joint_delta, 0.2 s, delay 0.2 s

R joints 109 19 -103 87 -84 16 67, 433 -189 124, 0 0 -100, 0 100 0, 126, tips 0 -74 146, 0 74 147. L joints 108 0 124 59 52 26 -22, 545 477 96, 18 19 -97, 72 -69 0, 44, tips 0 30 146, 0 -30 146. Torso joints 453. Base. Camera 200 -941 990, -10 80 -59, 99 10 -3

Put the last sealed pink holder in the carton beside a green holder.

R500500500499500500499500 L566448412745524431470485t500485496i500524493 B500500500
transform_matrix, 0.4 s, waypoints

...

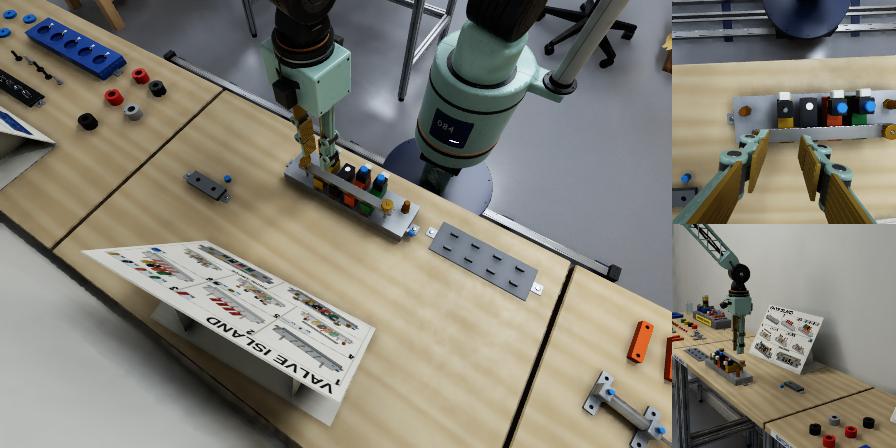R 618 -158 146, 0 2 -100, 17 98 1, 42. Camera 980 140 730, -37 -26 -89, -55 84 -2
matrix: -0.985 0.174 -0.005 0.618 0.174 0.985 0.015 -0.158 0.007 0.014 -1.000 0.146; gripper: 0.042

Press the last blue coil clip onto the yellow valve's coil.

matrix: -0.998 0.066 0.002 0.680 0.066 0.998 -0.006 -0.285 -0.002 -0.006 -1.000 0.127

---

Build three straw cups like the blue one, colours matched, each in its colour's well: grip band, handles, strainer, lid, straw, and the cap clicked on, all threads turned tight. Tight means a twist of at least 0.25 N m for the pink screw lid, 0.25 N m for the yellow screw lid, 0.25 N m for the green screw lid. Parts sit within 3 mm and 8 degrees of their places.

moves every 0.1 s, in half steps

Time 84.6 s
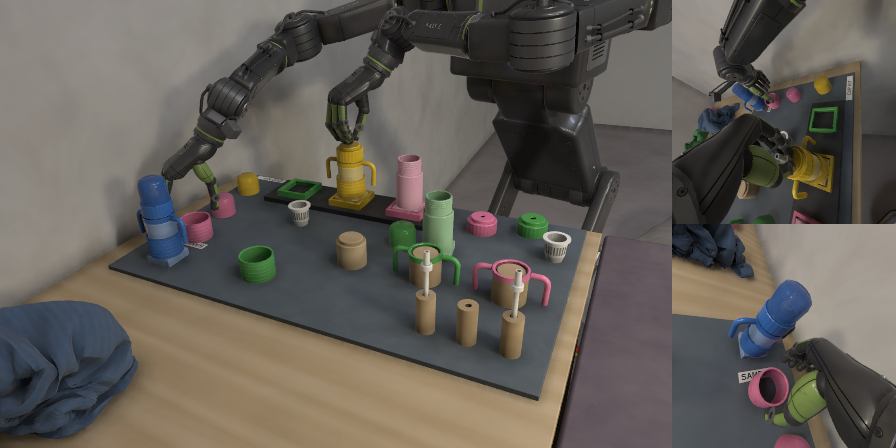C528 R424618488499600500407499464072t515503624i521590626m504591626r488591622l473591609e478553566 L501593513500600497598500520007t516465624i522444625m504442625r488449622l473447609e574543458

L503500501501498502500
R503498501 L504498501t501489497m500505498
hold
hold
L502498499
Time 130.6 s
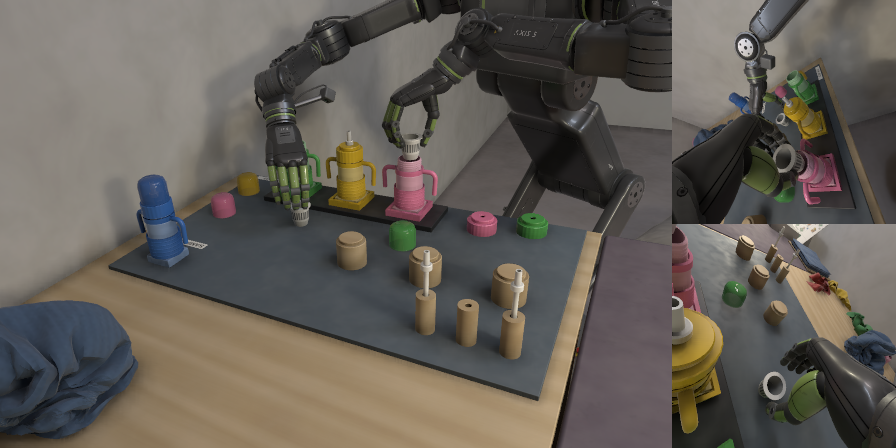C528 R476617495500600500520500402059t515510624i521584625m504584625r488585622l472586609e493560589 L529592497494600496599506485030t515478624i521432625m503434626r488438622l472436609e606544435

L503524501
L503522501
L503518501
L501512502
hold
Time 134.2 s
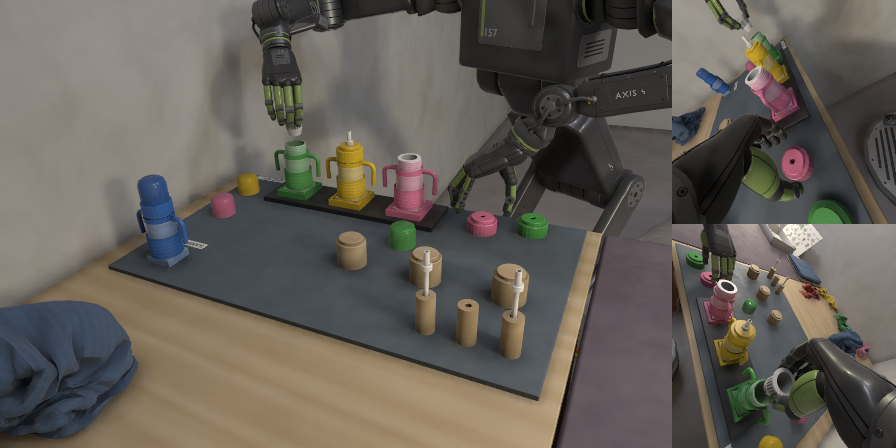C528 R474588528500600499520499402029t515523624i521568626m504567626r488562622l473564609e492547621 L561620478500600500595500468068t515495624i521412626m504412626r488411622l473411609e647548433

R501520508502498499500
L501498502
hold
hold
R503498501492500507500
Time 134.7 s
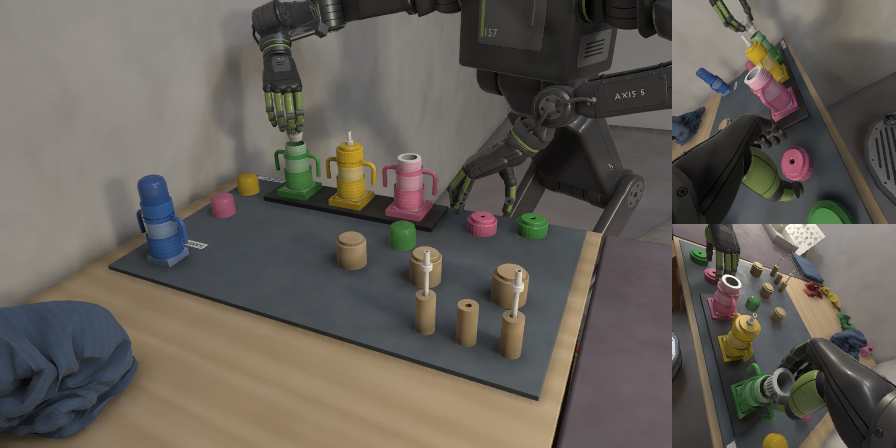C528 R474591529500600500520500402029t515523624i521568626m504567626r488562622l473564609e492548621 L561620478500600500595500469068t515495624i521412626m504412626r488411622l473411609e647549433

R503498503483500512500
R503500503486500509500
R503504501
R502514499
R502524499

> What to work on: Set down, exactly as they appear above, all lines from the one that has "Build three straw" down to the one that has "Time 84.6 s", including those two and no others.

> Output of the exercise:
Build three straw cups like the blue one, colours matched, each in its colour's well: grip band, handles, strainer, lid, straw, and the cap clicked on, all threads turned tight. Tight means a twist of at least 0.25 N m for the pink screw lid, 0.25 N m for the yellow screw lid, 0.25 N m for the green screw lid. Parts sit within 3 mm and 8 degrees of their places.

moves every 0.1 s, in half steps

Time 84.6 s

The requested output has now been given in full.